UPDATE, 7:30 AM: Speaking at the House of Commons, Prime Minister David Cameron said he accepts the “principles” of recommendations made by the Leveson Inquiry into UK press reform. But, he said he has “some serious concerns and misgivings” on supporting legislation to underpin an independent self-regulatory body to oversee the industry. “We should be very wary of any legislation that has the potential to infringe” on a free press, he said. “The danger is that it would create a vehicle for politicians to impose regulations and obligations on the press.” Cameron was asked whether a new watchdog could “prevent a newspaper group simply walking away or ignoring the new body’s findings” without statutory underpinning. Cameron returned that “Lord Justice Leveson does not himself have an answer to that question.” Cameron is starting cross-party talks on the report, but urged that the implementation of many of the recommendations can begin immediately. He also noted that there were many allegations made in both the House of Commons and at the inquiry in the past year that his Conservative party “struck a deal” with News International, but that the report finds there was no such deal. Cameron said those who made the allegation should now withdraw it.

Related: What Does Proposed UK Press Reform Mean For Rupert Murdoch And News Corp?

BREAKING: As part of the findings of his 16-month inquiry into UK media ethics (read the full report here), Lord Justice Brian Leveson writes, “Most responsible corporate entities would be appalled that employees were or could be involved in the commission of crime in order to further their business. Not so at the News Of The World.” The comment refers to the now-shuttered tabloid that was owned by Rupert Murdoch’s News Corp and whose troubles were the reason Prime Minister David Cameron convened the Leveson Inquiry in July 2011. Since then, the hearings have probed the relationships between the press and the government, the police and the public over nine months of oral testimony from 337 individuals.

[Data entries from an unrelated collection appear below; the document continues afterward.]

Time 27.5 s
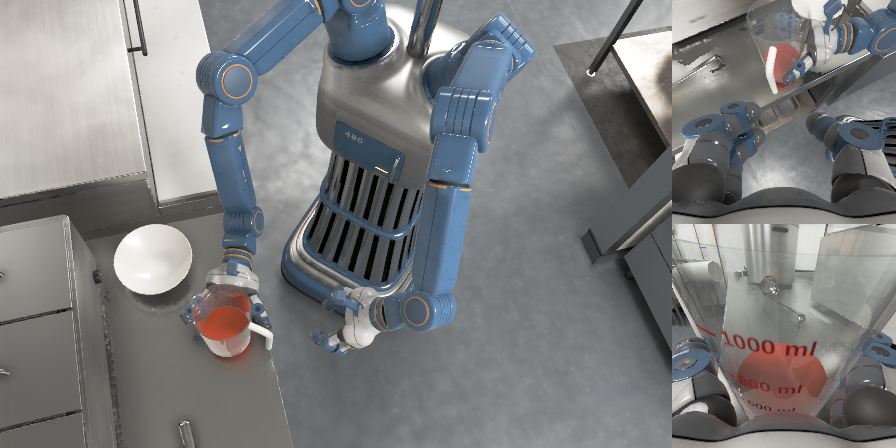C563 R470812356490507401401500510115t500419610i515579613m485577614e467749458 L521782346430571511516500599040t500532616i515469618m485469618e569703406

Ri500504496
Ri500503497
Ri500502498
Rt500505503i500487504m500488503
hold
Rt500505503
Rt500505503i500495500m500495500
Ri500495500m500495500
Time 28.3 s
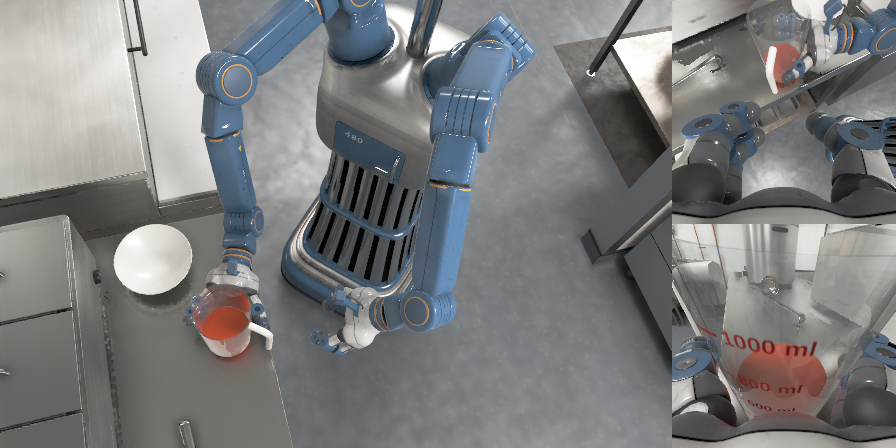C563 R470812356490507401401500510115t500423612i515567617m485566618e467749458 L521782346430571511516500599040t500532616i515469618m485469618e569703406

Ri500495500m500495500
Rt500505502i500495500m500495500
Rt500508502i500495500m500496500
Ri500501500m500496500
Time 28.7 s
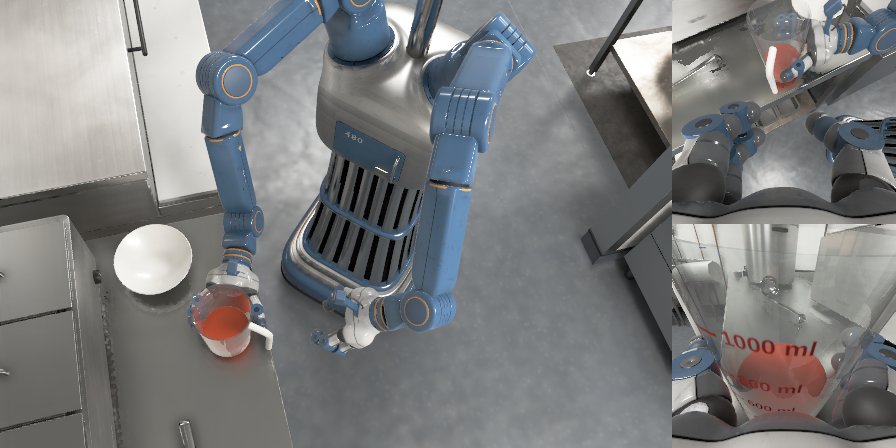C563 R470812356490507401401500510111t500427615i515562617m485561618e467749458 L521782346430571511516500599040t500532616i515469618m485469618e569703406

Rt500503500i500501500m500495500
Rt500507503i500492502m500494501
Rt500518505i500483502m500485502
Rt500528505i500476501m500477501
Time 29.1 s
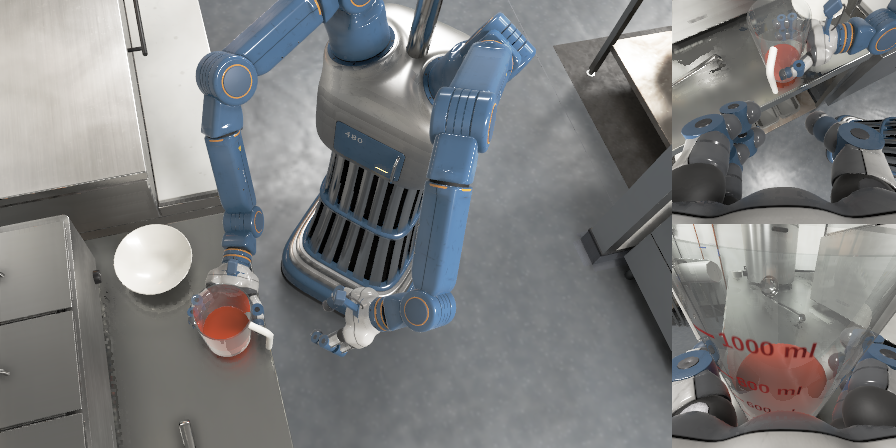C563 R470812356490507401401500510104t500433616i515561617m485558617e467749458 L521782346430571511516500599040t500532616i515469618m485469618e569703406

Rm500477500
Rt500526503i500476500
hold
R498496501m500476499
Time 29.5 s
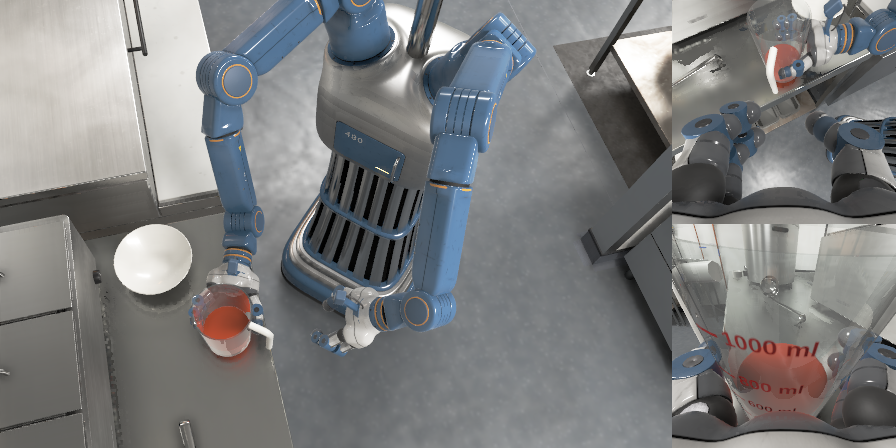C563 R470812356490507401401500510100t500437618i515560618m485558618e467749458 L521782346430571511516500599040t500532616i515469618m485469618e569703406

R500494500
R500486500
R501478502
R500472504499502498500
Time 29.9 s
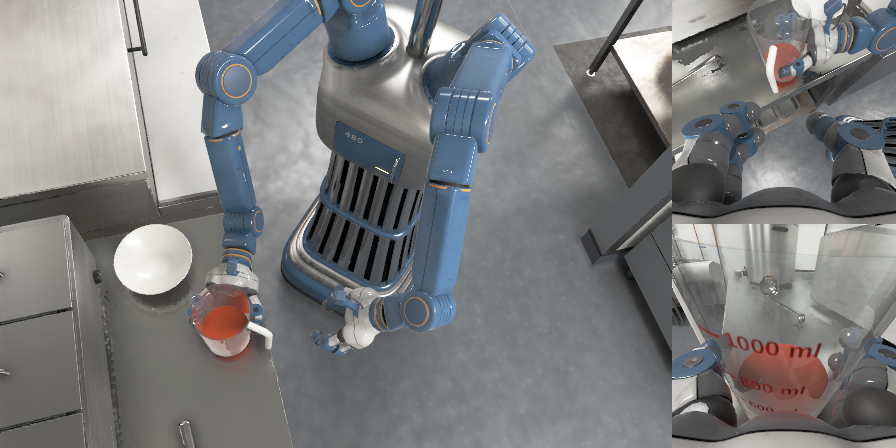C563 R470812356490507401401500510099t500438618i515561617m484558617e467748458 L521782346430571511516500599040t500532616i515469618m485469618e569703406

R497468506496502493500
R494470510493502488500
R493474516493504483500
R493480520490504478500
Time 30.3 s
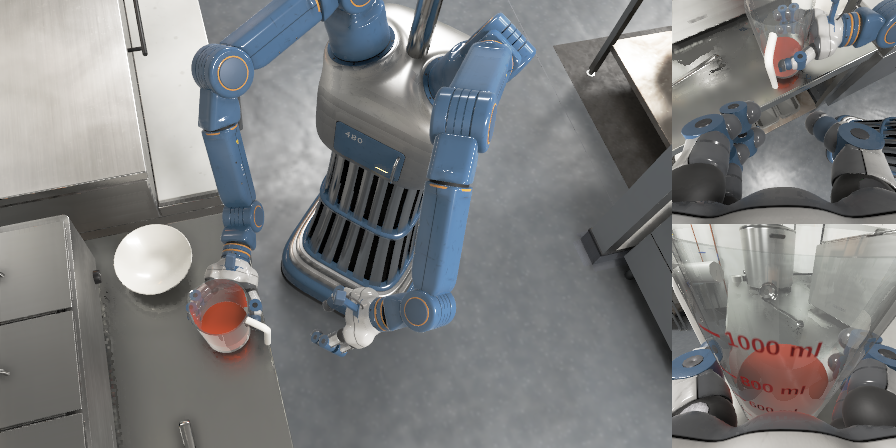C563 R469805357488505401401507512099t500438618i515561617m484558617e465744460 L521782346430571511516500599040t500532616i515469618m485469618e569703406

Related: UK Phone-Hacking Panel To Unveil Findings And Make Recommendations This Week

In a statement today, Leveson said, “Free press in a democracy holds power to account, but with a few honorable exceptions, the UK press has not performed that vital role in the case of its own power.” As expected — and as a means to ensure that something like the phone-hacking scandal is not repeated — Leveson then recommended the creation of a new, independent self-regulatory body to oversee the press. The board would have the power to establish its own remedial action for breach of standards and should be allowed to impose financial sanctions, up to £1M. Leveson warned that should newspapers fail to establish this new scheme, it should fall to the government to pursue and could require Ofcom to act as a “backstop regulator.”

Although Leveson said the proposals were for independent and not “statutory regulation of the press,” the “backstop regulator” section is likely to rankle members of the British press who have feared any kind of legislative interference in their business. News Corp.’s News International had been silent on the matter up to yesterday, when CEO Tom Mockridge told the BBC, “The people who argue for state regulation are saying they are going to trust the politicians in this country for another 300 years not to exploit that. That is a trust too far.”

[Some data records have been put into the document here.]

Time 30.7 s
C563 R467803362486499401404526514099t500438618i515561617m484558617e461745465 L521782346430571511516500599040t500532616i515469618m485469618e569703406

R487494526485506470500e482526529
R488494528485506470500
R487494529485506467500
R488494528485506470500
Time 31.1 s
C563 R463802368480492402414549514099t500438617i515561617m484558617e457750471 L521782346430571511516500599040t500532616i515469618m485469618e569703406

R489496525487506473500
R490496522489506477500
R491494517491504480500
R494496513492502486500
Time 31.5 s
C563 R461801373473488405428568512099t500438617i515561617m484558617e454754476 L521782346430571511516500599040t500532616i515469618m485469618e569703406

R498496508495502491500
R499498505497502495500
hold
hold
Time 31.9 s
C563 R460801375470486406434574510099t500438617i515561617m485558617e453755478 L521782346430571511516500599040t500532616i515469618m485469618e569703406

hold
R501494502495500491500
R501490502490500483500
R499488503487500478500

Leveson refrained from criticizing individuals in the report but did point to the relationship between a News Corp lobbyist and the office of then-Culture Minister Jeremy Hunt during the BSkyB bid process. Saying the bid was “commendably handled” in “every respect bar one”, Leveson noted a “hidden problem, which, had the bid ultimately gone through and that problem come out, would have had the potential to jeopardize it altogether.” During the inquiry, exchanges between Hunt’s office and the News Corp lobbyist were revealed, leading Leveson to conclude there was “a perception of bias” in the process.

Cameron and Deputy Prime Minister Nick Clegg will make separate statements on the findings this afternoon in the House of Commons. Two statements mean the politicians were unable to agree on a unified response after reading the report during a 24-hour advance window. But aides from Clegg’s Liberal Democrats party say the decision does not represent “a massive split or disagreement” within the coalition government.

Cameron runs the risk of alienating media allies and phone-hacking victims if he leans too far toward legislating press reform. But, as the person who set up the inquiry which at last count cost taxpayers $6.4M, he has said he would abide by Leveson’s findings as long as they were reasonable.